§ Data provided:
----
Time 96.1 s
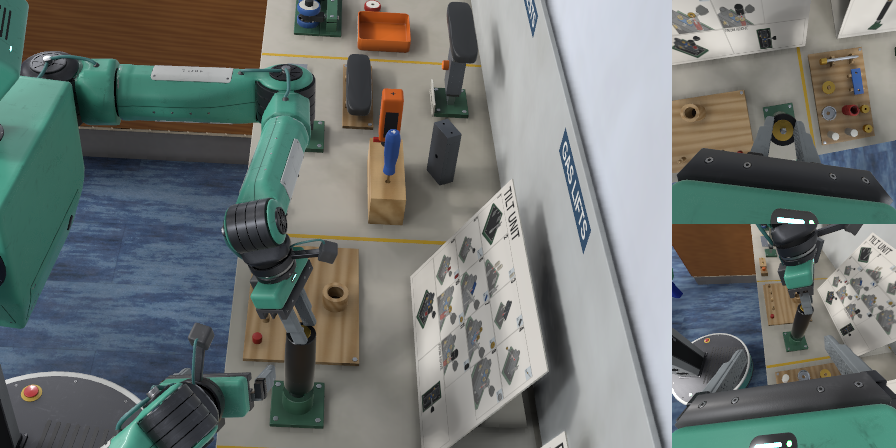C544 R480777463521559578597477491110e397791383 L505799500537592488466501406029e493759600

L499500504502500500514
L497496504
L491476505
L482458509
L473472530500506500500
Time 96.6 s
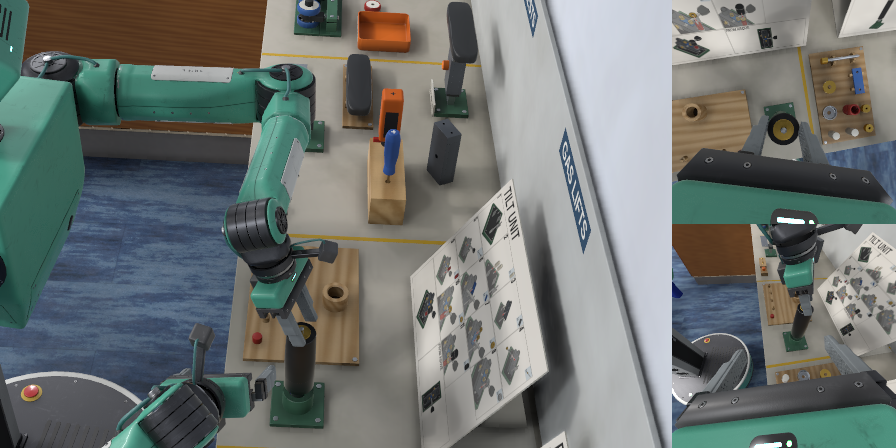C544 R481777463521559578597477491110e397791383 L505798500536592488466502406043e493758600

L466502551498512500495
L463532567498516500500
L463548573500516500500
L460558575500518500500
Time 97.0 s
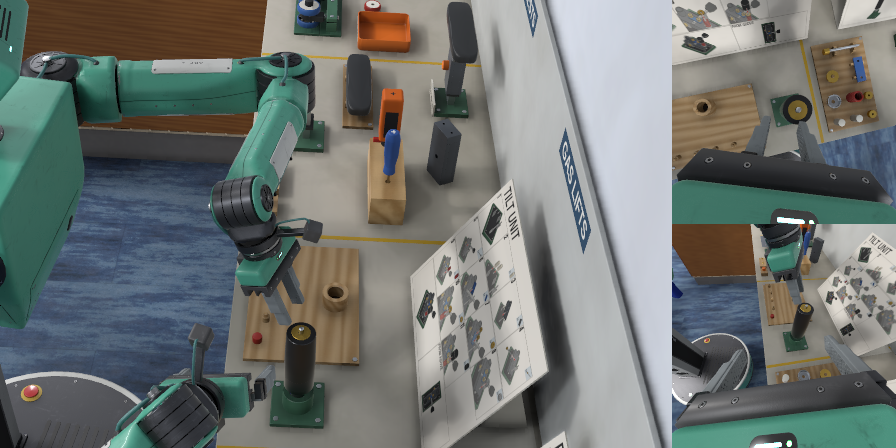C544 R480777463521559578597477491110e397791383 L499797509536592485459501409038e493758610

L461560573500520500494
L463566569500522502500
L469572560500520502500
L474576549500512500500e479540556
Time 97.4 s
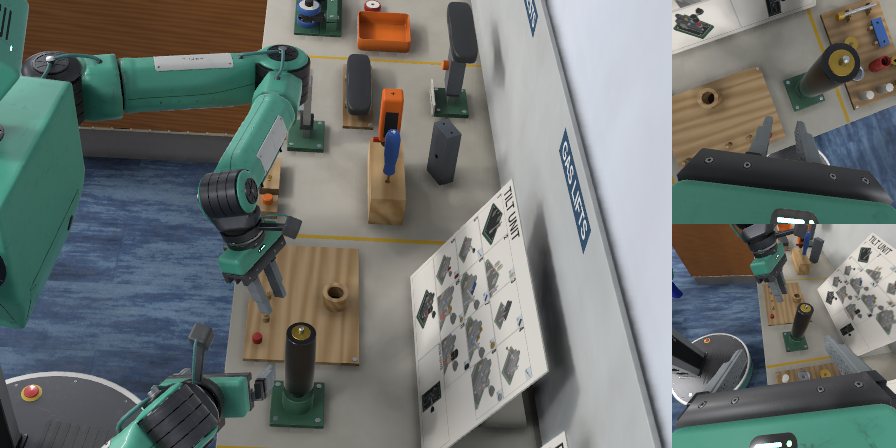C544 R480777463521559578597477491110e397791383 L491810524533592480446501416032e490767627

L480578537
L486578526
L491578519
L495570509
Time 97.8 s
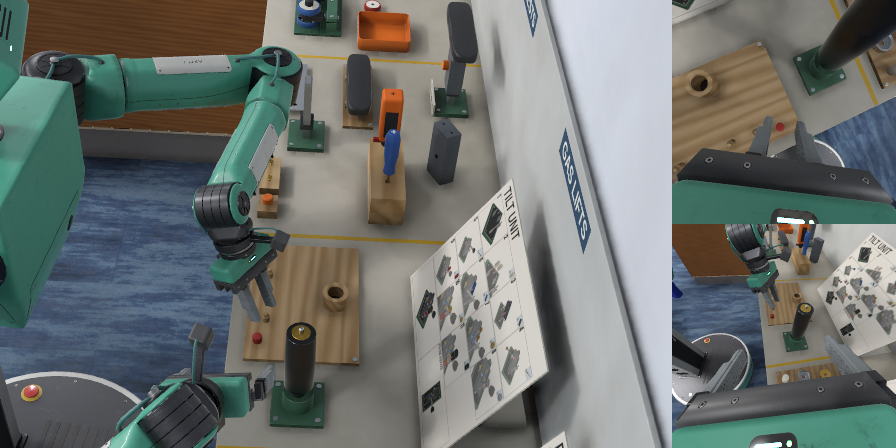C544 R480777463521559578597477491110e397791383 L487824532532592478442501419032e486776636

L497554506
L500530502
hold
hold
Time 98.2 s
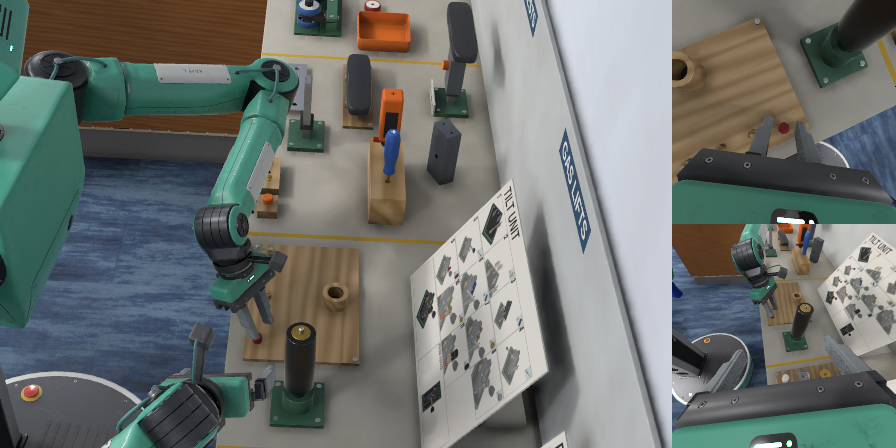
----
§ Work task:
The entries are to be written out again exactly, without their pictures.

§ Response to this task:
Time 96.1 s
C544 R480777463521559578597477491110e397791383 L505799500537592488466501406029e493759600

L499500504502500500514
L497496504
L491476505
L482458509
L473472530500506500500
Time 96.6 s
C544 R481777463521559578597477491110e397791383 L505798500536592488466502406043e493758600

L466502551498512500495
L463532567498516500500
L463548573500516500500
L460558575500518500500
Time 97.0 s
C544 R480777463521559578597477491110e397791383 L499797509536592485459501409038e493758610

L461560573500520500494
L463566569500522502500
L469572560500520502500
L474576549500512500500e479540556
Time 97.4 s
C544 R480777463521559578597477491110e397791383 L491810524533592480446501416032e490767627

L480578537
L486578526
L491578519
L495570509
Time 97.8 s
C544 R480777463521559578597477491110e397791383 L487824532532592478442501419032e486776636

L497554506
L500530502
hold
hold
Time 98.2 s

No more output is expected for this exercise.